Oberbillig/Trier · Die nächste Runde im Streit um eine Fußgängerampel in Oberbillig beginnt. Am Donnerstag, 2. Juni, verhandelt der Kreisrechtsausschuss den Fall der blinden Oberbilligerin Marion Palm-Stalp. Sie will eine Ampel an der vielbefahrenen B 419. Die zuständige Verkehrsbehörde lehnt deren Bau ab.

Oberbilliger Ampelstreit geht weiter - Blinde Frau kämpft um sicheren Weg über B 419
Foto: Friedemann Vetter (VE._) ("TV-Upload Vetter"

Oberbillig/Trier. Die Oberbilligerin Marion Palm-Stalp ist fast komplett erblindet. Sie nimmt nur noch Licht und Schatten wahr. Deswegen wird der Weg über die vielbefahrene B 419, die ihren Heimatort Oberbillig in zwei Teile teilt, zur Herausforderung. Weil sie diese Situation nicht mehr hinnehmen will, setzt sich Palm-Stalp seit fast zwei Jahren im Namen der Barrierefreiheit für eine Fußgängerampel an der Oberbilliger Hauptstraße ein.

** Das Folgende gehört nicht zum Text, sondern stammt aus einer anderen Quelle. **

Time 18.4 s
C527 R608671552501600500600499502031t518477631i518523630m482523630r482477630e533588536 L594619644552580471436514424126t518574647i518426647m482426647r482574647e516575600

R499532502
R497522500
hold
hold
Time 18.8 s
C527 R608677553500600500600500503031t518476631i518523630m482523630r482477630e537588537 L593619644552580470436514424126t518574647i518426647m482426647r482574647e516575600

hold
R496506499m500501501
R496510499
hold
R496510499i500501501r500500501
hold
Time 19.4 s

In einer Petition hat sie dafür einige Unterstützer mobilisiert (siehe Extra). Die Ampel soll nur auf Rot schalten, wenn tatsächlich ein Fußgänger über die Straße will. Für Palm-Stalp - und alle anderen Oberbilliger - würde so der Weg über die Bundesstraße einfacher.

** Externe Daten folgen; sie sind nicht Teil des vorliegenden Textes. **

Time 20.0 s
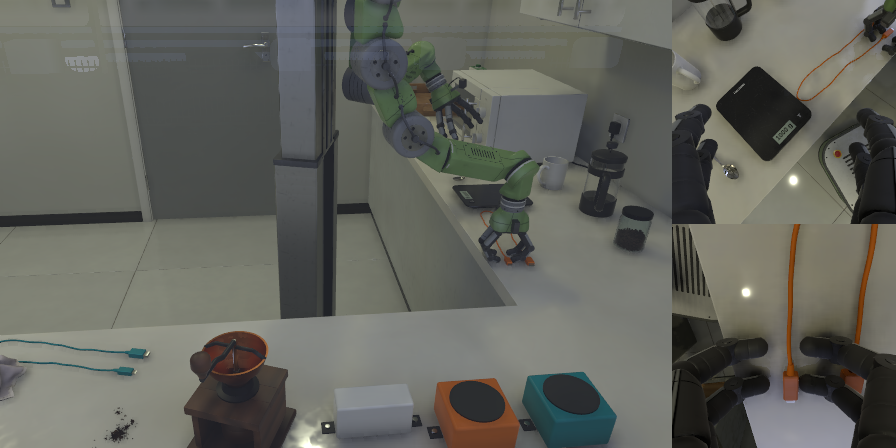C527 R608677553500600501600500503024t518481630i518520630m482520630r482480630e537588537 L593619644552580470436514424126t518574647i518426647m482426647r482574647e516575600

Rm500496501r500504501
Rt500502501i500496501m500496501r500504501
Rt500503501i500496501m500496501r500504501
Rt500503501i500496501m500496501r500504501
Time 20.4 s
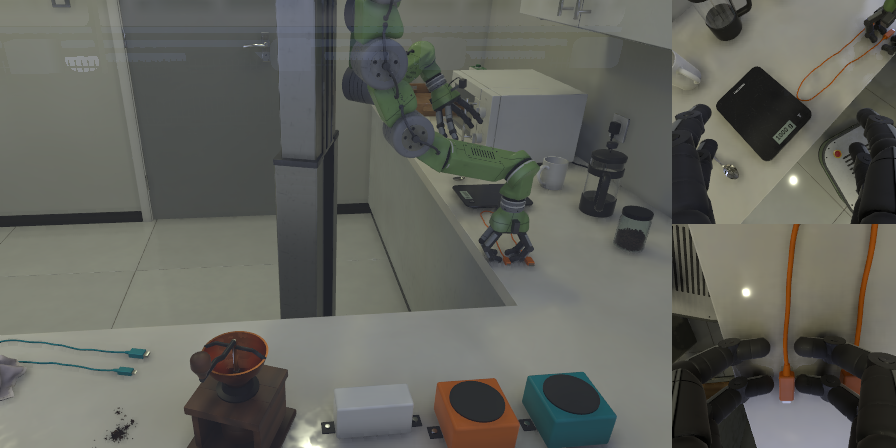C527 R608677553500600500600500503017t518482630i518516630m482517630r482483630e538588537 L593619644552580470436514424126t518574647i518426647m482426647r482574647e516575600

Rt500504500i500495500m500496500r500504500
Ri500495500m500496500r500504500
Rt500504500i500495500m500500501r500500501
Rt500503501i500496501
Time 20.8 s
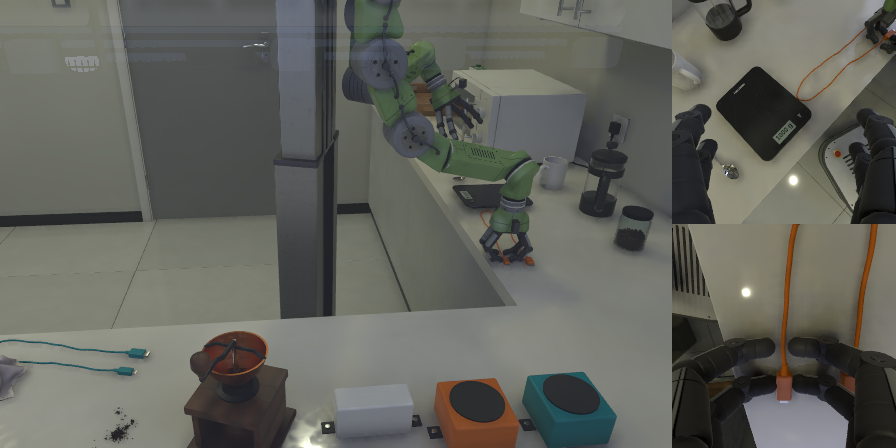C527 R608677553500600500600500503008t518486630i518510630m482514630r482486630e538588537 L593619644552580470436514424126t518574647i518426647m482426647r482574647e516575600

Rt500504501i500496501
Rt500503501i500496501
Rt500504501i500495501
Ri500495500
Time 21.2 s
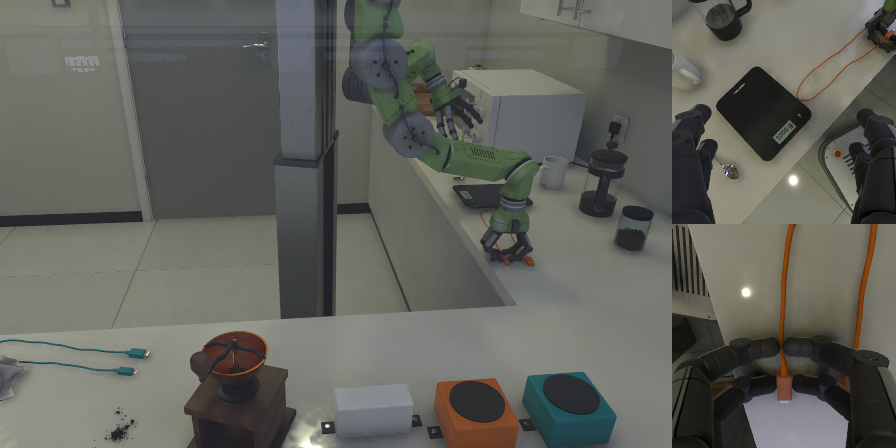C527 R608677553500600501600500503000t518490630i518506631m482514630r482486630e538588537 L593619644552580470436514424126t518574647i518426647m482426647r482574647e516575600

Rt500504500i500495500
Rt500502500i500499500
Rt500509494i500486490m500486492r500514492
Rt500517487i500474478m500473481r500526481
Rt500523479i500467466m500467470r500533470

Palm-Stalps Bemühungen, den Bau der Ampel durchzusetzen, sind aber bisher erfolglos. Nachdem die Verbandsgemeindeverwaltung den Bau einer Ampel per Bescheid am 25. Januar offiziell abgelehnt hat, folgt nun ein Widerspruchsverfahren vor dem Kreisrechtsausschuss. Am Donnerstag, 2. Juni, 14 Uhr, wird der Fall im Kreishaus, Raum 113, verhandelt. "Ich muss diese Straße jeden Tag überqueren und fordere vor Gericht die Barrierefreiheit ein", sagt Palm-Stalp.30er Zone und Querungshilfe


Die Verbandsgemeindeverwaltung Konz hat zur Entschärfung der Situation inzwischen eine Tempo-30-Zone in Oberbillig eingerichtet und will die Querungshilfe an der Stelle modernisieren. In ihrem ablehnenden Bescheid macht sie aber deutlich, dass sie nichts von einer Ampel hält. Einerseits ergebe eine Zählung vom März 2015, dass dort in Spitzenzeiten nur 20 Fußgänger unterwegs seien, während stündlich 1200 Autos durch Oberbillig rollten. Andererseits sei eine Verlegung der dortigen Bushaltestelle, die für den Bau einer Ampel notwendig wäre, nicht möglich: Es gebe keinen anderen Platz dafür. Drittens befürchtet die Verwaltung, dass es auf der Moselstraße zu Staus kommt, wenn dort eine Ampel steht.

Autofahrer mit Ortskenntnissen tendierten dann dazu, auf Gemeindestraßen auszuweichen. Das zeige die Erfahrung in der Nachbargemeinde Temmels. Das letzte Argument, das die VG Konz nennt, bezieht sich auf Palm-Stalps persönliche Situation. Diese hatte unter anderem argumentiert, dass sie die B 419 häufig überqueren müsse, um ihre Tochter zum Kindergarten zu bringen. Das müsse sie ab dem Sommer ohnehin nicht mehr tun, weil ihre Tochter dann in die Grundschule in Wasserliesch gehe. Auf dem Weg zur Bushaltestelle müsse sie nicht mehr über die Straße gehen, argumentiert die Verwaltung.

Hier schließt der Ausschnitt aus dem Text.